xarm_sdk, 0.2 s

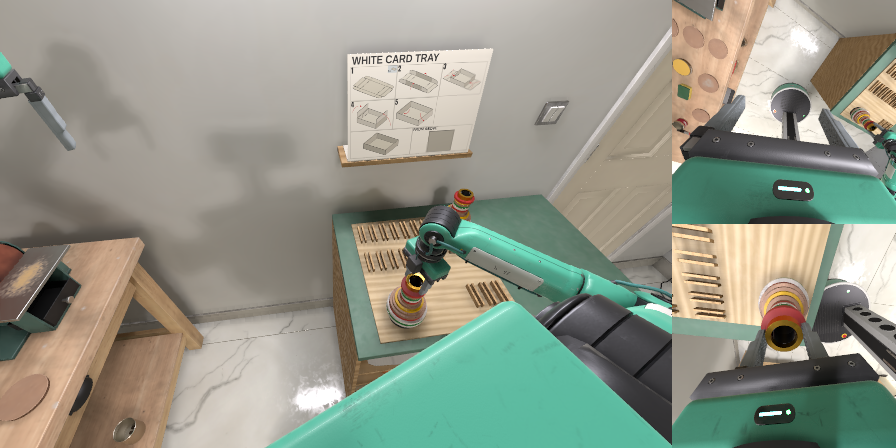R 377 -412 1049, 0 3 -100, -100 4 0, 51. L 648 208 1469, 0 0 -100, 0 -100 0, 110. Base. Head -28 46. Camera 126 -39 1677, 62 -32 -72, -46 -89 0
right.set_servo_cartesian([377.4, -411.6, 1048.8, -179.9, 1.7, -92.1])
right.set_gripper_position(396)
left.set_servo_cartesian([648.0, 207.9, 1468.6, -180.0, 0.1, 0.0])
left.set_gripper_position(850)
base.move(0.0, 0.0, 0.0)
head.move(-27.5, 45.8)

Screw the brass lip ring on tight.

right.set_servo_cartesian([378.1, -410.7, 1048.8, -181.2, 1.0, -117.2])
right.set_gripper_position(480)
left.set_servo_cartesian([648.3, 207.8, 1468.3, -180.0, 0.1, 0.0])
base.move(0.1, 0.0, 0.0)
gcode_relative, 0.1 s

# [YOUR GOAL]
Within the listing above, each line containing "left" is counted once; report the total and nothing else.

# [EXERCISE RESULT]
3